Sergei Vasyanovich

Personal information
- Full name: Sergei Aleksandrovich Vasyanovich
- Date of birth: 8 July 1982 (age 42)
- Height: 1.76 m (5 ft 9+1⁄2 in)
- Position(s): Midfielder

Youth career
- Smena St. Petersburg

Senior career*
- Years: Team / Apps / (Gls)
- 2000: FC Zenit-2 St. Petersburg / 21 / (0)
- 2001–2003: FC Zenit St. Petersburg / 7 / (1)
- 2002–2003: FC Zenit-2 St. Petersburg / 33 / (5)
- 2004–2005: FC Metallurg Lipetsk / 47 / (1)
- 2006: FC Petrotrest St.
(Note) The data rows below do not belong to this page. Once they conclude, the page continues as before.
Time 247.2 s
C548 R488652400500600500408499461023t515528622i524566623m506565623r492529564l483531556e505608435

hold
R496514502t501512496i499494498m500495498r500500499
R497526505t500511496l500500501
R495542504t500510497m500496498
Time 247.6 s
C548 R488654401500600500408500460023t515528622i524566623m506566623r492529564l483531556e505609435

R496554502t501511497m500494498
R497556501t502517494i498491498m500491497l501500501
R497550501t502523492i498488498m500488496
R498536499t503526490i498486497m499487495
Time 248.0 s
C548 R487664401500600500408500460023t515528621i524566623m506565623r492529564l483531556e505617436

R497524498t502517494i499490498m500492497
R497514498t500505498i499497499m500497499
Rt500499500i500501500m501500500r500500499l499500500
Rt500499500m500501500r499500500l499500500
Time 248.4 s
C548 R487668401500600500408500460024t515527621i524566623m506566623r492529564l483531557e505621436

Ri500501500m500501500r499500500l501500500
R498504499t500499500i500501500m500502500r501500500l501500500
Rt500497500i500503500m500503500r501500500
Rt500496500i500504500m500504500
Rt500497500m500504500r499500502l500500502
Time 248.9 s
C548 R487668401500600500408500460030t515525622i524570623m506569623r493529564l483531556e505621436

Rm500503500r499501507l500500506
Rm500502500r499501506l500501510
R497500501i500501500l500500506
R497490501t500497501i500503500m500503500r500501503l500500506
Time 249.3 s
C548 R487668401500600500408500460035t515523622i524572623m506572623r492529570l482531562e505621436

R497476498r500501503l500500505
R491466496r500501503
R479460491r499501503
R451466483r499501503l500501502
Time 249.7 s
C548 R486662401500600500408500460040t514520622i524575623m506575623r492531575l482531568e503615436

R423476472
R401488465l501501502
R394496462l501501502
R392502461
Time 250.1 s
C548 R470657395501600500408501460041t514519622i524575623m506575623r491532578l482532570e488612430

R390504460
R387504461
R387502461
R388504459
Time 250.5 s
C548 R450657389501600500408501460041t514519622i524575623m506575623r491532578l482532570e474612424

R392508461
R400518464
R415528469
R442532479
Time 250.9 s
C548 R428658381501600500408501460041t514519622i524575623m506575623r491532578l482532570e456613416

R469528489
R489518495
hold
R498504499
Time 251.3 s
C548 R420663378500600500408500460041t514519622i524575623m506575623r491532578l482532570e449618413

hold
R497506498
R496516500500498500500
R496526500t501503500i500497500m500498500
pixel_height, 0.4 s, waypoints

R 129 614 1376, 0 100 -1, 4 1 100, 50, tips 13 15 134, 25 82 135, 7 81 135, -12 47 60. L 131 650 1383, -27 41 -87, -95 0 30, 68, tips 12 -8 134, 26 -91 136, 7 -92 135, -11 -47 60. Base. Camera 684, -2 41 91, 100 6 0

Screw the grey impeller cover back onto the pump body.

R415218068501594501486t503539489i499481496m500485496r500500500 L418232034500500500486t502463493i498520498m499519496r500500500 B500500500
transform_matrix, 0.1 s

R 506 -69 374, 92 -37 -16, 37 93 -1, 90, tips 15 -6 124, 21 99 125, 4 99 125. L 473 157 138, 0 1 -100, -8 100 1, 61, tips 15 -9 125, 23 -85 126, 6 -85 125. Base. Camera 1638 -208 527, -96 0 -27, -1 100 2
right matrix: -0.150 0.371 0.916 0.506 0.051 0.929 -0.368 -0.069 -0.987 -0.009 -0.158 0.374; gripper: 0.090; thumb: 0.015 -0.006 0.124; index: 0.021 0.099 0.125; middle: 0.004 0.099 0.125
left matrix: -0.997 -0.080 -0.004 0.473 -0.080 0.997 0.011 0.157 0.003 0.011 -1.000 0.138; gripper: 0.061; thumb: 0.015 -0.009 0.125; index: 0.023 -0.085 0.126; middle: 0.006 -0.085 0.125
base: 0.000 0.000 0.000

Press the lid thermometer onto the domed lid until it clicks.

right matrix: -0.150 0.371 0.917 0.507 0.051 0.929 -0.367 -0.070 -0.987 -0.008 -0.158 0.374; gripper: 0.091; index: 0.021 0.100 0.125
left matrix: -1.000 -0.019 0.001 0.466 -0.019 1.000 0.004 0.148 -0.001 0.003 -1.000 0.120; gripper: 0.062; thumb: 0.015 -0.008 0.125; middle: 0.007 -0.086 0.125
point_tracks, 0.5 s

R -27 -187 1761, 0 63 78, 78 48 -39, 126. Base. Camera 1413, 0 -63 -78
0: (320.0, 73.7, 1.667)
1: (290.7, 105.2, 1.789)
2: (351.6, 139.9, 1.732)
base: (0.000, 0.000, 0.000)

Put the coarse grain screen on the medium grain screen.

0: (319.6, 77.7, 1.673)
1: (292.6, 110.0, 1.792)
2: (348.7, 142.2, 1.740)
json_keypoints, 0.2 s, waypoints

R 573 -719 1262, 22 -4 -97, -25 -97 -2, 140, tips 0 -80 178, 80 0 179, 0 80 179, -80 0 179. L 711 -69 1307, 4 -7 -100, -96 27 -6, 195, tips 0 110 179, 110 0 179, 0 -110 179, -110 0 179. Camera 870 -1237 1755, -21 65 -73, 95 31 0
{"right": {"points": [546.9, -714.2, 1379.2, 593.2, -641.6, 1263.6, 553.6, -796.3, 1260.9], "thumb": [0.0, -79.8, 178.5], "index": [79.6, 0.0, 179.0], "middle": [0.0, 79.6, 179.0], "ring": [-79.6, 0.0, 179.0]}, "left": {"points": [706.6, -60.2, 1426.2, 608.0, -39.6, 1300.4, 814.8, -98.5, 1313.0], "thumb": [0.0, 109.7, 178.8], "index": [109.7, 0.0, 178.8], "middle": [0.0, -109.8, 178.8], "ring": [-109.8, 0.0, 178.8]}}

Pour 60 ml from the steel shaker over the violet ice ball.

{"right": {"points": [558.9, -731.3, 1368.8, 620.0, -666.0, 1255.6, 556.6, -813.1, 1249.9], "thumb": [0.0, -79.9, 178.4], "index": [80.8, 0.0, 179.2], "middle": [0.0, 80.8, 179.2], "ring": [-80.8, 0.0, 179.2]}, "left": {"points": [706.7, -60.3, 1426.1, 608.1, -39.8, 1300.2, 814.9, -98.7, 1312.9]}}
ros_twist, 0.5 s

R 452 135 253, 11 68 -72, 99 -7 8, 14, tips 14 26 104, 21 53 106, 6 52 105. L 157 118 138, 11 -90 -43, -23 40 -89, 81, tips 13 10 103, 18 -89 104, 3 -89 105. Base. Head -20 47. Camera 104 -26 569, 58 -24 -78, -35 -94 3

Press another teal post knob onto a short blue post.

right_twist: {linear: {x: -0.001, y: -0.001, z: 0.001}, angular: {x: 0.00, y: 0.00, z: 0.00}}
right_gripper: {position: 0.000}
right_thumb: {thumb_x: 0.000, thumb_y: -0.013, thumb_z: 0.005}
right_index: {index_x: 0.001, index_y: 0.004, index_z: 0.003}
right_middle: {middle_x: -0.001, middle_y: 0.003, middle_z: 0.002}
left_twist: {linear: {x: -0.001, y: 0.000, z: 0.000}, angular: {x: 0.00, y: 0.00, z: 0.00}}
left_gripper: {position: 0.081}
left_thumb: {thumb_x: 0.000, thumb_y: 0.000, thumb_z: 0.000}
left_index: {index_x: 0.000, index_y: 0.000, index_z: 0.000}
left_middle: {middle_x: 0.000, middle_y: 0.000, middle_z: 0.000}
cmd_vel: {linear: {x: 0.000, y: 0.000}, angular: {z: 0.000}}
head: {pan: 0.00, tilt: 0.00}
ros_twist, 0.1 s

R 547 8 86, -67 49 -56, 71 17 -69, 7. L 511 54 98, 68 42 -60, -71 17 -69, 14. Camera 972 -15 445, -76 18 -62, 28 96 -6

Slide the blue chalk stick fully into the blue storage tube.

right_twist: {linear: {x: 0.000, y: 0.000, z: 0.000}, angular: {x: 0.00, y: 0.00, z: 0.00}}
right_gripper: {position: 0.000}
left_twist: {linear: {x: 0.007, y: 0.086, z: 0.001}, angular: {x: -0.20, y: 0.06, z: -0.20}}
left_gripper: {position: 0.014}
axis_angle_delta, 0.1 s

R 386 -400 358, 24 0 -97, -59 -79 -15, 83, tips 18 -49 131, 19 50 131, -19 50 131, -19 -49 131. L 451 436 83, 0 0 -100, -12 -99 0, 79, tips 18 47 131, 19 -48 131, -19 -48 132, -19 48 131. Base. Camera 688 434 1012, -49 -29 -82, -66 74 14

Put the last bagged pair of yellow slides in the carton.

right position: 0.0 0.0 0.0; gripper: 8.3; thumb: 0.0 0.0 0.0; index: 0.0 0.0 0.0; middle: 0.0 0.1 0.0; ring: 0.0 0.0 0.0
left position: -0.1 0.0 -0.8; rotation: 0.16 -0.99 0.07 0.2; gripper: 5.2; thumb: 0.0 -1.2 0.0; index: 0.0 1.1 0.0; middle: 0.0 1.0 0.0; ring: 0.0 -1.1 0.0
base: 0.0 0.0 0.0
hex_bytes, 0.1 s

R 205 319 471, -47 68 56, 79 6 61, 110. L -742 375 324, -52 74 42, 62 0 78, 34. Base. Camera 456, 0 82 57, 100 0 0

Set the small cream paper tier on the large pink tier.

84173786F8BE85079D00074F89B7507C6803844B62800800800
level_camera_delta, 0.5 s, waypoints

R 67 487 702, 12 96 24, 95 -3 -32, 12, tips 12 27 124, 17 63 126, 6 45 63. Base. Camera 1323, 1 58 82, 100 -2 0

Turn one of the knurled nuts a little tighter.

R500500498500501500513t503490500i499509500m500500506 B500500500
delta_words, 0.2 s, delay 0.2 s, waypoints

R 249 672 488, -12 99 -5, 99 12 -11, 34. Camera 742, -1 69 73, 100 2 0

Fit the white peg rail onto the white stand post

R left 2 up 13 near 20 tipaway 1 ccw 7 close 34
Petersburg / 20 / (5)

= Sergei Vasyanovich =

Russian footballer

Sergei Aleksandrovich Vasyanovich (Серге́й Александрович Васянович; born 8 July 1982) is a former Russian professional footballer.

==Club career==
He made his professional debut in the Russian Second Division in 2000 for FC Zenit-2 St. Petersburg.

==Honours==
- Russian Premier League bronze: 2001.
- Russian Premier League Cup winner: 2003.